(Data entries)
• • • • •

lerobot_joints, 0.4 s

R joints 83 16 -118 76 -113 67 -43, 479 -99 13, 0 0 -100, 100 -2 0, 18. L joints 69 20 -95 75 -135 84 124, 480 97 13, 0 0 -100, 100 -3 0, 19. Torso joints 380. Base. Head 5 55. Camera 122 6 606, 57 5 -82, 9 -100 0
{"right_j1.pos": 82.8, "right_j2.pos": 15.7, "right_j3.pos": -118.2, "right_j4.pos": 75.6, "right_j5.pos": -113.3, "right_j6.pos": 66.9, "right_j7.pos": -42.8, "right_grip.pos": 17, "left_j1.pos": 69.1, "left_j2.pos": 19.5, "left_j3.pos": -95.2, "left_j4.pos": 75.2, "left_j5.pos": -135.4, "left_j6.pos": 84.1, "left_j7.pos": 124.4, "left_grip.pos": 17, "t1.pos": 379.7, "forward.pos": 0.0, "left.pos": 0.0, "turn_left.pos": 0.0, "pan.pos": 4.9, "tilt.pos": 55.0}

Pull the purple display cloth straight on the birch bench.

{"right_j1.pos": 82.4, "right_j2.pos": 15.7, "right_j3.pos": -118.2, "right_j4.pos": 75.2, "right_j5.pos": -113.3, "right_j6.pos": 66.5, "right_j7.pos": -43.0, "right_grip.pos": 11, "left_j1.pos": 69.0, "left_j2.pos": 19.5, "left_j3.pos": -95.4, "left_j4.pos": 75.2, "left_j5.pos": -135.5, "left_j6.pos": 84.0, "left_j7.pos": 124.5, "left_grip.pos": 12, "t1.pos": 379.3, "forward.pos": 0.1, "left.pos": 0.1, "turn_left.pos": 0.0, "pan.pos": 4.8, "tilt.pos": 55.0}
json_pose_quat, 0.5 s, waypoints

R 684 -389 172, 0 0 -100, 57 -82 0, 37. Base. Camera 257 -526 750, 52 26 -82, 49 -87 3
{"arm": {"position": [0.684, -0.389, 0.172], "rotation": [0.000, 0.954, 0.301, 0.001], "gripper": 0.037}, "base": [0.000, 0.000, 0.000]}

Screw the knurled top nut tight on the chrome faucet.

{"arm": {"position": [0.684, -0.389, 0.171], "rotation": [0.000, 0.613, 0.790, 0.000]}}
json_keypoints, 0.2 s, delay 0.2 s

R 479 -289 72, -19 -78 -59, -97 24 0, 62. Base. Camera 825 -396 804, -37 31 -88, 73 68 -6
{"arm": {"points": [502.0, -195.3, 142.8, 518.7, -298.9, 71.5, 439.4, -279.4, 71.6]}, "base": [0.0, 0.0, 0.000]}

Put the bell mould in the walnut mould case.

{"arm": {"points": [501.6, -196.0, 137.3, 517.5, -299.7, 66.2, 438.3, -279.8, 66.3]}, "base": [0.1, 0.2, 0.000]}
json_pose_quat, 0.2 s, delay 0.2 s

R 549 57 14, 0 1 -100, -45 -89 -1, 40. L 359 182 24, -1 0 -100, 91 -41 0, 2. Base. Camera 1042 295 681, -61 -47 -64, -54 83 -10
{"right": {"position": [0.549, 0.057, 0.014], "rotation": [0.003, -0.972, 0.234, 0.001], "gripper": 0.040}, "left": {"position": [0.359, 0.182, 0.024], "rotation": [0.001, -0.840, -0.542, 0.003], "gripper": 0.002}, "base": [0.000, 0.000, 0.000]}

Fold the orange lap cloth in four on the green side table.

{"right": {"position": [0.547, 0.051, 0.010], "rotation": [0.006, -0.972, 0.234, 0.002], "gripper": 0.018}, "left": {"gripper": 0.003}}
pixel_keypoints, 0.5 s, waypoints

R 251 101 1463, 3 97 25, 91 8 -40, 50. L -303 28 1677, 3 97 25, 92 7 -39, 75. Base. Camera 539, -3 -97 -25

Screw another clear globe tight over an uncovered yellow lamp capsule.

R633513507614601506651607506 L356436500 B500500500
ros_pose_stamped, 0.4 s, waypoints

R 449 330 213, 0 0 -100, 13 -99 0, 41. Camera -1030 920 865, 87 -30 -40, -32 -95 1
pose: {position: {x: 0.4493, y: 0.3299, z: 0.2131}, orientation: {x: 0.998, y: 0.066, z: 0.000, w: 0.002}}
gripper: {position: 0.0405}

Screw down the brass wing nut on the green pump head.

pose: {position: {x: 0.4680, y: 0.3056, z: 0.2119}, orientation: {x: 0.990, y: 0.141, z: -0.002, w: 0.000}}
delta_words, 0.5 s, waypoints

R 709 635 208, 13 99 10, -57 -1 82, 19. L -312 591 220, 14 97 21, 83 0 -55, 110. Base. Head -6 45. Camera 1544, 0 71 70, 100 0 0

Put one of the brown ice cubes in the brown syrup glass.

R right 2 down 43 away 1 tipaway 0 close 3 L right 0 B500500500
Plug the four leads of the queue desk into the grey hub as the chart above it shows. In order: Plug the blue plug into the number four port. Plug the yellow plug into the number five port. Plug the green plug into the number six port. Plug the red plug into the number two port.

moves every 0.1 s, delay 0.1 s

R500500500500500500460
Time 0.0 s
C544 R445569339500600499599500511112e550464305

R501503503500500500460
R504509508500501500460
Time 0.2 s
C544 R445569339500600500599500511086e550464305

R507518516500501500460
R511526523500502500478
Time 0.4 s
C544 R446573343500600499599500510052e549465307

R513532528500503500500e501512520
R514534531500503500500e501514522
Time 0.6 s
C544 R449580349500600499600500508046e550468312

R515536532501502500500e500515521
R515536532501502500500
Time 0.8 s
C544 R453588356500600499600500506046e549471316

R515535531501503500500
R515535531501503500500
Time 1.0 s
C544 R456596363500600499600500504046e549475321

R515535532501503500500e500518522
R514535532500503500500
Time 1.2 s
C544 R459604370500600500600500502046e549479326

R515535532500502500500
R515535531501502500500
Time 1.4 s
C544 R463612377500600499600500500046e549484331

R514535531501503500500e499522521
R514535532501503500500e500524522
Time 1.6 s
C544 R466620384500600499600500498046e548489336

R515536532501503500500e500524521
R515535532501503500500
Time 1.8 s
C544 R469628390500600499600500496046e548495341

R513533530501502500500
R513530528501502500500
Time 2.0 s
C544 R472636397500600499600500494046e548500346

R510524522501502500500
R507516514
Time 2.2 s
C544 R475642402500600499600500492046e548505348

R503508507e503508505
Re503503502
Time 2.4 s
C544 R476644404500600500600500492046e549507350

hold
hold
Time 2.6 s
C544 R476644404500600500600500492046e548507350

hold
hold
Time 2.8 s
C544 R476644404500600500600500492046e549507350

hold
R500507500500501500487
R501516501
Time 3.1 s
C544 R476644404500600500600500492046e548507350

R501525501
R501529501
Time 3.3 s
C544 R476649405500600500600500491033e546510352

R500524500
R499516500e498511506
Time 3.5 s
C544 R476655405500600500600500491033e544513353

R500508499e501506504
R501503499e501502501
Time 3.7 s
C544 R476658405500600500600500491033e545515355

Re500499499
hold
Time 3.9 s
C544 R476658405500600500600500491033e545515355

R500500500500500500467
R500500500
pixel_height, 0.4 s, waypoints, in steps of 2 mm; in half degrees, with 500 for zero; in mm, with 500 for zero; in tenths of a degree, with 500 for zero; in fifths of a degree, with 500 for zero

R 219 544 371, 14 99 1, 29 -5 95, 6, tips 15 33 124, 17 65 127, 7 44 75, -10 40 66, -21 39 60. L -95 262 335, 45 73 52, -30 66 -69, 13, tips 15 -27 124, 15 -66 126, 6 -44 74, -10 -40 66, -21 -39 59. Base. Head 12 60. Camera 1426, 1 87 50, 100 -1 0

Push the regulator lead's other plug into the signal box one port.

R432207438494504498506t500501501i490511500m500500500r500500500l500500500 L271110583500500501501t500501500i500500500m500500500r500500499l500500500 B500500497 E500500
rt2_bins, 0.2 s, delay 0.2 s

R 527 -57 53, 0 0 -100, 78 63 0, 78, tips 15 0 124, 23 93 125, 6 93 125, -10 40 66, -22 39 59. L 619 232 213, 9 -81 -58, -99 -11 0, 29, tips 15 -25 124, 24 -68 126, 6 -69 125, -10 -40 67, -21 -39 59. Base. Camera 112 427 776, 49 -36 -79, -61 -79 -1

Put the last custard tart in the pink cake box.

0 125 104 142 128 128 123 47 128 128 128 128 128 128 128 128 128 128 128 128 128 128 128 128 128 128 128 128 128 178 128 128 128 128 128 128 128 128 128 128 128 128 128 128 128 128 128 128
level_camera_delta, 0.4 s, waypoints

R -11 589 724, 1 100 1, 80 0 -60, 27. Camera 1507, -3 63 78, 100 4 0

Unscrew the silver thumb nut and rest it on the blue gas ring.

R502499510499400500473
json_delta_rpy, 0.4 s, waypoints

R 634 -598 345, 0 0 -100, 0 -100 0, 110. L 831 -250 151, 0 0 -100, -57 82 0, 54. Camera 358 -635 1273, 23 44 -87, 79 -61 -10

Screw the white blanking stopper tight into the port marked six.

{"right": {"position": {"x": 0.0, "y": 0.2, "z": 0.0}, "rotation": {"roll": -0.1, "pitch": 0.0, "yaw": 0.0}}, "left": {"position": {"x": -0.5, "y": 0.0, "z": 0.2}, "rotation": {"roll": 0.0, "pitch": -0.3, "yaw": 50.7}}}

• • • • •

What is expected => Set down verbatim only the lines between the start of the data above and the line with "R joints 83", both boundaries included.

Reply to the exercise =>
lerobot_joints, 0.4 s

R joints 83 16 -118 76 -113 67 -43, 479 -99 13, 0 0 -100, 100 -2 0, 18. L joints 69 20 -95 75 -135 84 124, 480 97 13, 0 0 -100, 100 -3 0, 19. Torso joints 380. Base. Head 5 55. Camera 122 6 606, 57 5 -82, 9 -100 0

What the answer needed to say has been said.